Striscioni con il volto del cineasta quasi 90enne ribattezzato "Violanski", slogan, insulti, tafferugli con le forze dell'ordine. Buona parte del movimento femminista transalpino si è infatti indignata per la celebrazione di un artista che, ai suoi occhi, non è altro che un volgare stupratore di minorenni. Il riferimento è alla violenza sessuale commessa nel 1977 a Los Angeles nei confronti di Samantha Geimer, allora 13enne, che venne spinta ad assumere droghe e venne abusata mentre era in stato di incoscienza. Da quella squallida vicenda sono passati 43 anni e la stessa Geimer da oltre un quarto di secolo implora i media di lasciarla in pace, di non citare il suo nome, di non strumentalizzare il suo dolore, insomma di spegnere i riflettori.
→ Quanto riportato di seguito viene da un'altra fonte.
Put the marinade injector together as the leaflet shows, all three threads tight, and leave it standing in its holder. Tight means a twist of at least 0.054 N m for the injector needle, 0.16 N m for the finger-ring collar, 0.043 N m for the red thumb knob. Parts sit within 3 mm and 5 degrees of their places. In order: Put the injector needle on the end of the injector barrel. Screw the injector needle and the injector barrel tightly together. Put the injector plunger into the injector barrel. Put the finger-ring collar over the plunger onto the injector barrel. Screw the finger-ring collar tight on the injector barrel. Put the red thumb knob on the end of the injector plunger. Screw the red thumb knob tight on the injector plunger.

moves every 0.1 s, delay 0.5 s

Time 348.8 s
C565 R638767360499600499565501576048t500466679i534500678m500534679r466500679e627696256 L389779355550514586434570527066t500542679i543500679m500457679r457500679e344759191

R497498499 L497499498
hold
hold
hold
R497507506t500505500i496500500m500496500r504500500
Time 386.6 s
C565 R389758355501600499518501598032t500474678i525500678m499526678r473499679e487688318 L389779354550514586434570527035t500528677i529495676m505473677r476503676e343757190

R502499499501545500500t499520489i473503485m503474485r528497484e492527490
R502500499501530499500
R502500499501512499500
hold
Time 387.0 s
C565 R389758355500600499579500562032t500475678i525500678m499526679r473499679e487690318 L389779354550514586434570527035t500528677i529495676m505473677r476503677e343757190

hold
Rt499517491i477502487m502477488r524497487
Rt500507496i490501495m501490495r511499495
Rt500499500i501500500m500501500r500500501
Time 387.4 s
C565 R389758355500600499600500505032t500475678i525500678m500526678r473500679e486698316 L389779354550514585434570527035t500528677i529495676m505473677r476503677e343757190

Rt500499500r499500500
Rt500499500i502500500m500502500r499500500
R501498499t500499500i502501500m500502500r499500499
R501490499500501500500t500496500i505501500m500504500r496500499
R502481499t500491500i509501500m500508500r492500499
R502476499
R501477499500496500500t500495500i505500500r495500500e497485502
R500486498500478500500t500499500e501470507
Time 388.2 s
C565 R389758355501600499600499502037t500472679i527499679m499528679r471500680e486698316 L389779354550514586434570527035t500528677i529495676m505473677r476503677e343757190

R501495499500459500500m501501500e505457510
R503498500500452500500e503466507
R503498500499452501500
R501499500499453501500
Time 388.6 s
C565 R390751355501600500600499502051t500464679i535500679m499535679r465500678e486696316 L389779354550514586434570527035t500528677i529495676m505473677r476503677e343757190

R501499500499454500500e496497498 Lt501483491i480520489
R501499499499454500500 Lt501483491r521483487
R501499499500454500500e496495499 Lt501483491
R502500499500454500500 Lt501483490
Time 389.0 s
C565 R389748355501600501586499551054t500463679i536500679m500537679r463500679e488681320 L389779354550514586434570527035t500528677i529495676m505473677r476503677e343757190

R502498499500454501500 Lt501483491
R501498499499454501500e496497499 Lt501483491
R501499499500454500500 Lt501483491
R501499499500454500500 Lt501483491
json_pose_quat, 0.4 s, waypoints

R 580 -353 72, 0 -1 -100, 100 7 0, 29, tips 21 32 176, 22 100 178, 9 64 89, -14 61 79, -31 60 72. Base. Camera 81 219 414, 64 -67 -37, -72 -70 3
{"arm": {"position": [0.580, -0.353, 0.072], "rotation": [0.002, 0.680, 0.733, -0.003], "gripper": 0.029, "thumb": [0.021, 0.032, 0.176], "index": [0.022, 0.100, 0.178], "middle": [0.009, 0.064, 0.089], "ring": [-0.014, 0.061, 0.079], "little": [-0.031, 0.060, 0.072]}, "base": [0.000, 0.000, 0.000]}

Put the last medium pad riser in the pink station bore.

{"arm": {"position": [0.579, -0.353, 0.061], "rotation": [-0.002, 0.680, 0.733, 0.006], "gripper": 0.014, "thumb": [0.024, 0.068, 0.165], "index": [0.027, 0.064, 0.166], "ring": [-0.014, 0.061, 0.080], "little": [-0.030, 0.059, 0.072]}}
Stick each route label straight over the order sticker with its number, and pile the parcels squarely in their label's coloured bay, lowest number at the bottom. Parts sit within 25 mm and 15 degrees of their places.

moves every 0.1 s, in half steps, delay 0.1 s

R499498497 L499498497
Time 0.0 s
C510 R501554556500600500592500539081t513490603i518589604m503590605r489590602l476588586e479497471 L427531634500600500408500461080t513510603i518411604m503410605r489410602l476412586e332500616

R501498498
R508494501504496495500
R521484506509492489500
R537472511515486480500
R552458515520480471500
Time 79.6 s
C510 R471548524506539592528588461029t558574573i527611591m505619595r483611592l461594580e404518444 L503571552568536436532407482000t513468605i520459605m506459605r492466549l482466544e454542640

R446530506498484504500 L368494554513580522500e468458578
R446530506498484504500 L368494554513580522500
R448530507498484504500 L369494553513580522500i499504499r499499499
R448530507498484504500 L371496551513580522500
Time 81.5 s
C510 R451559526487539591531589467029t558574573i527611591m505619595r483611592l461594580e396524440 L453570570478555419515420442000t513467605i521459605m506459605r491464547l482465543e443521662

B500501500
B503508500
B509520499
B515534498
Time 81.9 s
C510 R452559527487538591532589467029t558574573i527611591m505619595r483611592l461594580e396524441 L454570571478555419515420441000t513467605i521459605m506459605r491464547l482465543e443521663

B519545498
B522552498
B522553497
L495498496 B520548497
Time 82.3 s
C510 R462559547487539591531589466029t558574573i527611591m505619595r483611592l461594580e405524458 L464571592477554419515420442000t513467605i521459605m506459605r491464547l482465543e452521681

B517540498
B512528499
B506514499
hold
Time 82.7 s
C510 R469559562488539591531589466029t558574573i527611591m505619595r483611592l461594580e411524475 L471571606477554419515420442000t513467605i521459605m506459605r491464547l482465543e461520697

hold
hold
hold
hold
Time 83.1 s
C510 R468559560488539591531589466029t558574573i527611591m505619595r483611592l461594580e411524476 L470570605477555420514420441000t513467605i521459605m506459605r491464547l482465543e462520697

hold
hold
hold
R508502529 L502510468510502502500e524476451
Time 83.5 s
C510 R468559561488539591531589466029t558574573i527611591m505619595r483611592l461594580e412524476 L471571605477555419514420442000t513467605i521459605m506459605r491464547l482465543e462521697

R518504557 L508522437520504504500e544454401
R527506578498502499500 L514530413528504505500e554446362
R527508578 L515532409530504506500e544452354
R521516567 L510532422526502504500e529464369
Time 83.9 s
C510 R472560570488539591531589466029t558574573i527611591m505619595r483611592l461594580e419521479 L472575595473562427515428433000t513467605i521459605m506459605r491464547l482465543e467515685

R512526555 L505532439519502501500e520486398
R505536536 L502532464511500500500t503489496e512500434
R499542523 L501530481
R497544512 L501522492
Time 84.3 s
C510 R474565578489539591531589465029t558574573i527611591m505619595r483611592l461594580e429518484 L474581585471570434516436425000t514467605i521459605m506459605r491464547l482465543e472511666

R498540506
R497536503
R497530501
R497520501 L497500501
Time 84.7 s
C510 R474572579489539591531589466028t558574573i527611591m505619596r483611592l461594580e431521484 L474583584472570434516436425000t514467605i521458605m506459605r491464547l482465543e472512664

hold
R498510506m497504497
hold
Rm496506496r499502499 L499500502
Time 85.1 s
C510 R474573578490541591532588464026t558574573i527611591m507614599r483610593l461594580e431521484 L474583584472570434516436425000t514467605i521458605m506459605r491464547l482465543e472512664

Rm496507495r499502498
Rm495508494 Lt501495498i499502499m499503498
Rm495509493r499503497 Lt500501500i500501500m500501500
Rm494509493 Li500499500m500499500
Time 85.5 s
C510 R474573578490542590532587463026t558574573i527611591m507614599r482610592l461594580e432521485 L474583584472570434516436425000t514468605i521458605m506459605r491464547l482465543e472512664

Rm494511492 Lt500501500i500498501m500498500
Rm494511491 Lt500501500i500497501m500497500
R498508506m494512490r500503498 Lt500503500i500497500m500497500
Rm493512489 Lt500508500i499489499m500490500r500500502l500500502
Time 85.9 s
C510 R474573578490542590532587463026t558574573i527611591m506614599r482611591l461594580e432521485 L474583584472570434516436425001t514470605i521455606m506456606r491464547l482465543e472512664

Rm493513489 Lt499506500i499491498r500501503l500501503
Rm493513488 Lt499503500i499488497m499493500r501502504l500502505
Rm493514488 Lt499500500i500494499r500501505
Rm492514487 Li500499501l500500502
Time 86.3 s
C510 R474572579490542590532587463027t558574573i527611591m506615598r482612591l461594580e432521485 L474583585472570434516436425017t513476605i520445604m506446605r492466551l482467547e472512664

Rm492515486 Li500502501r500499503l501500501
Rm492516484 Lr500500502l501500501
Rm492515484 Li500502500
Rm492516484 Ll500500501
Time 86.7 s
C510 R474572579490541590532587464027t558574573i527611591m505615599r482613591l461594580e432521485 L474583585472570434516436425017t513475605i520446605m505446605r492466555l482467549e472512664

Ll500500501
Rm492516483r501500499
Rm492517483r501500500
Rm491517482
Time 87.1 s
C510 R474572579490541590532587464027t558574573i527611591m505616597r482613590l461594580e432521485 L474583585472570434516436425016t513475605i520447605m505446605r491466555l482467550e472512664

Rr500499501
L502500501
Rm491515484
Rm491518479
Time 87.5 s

Ma che importa? Delle migliaia di femministe scese in piazza chi ricorda il nome di Samantha? Probabilmente molto poche, ed è logico, per il movimento Polanski è un archetipo, è il maschio bianco ricco, etero e stupratore. Lo spiega bene una delle sacerdotesse del femminismo francese, Virginie Despentes, che sulle colonne di Libération lancia una virulenta invettiva proprio contro i maschi "ricchi e dominanti e i loro piselli sporchi di sangue e di merda". Parole durissime e ad effetto, con lo scopo di "smascherare" le liturgie patriarcali che tanto ammorbano la libertà delle donne. "La cerimonia dei César è un rito etero-patriarcale di riabilitazione dello stupratore Polanski, il maschio etero-patriarcale non considera lo stupro come una possibilità ma lo esige concettualmente come condizione per esercitare la sua sovranità maschile".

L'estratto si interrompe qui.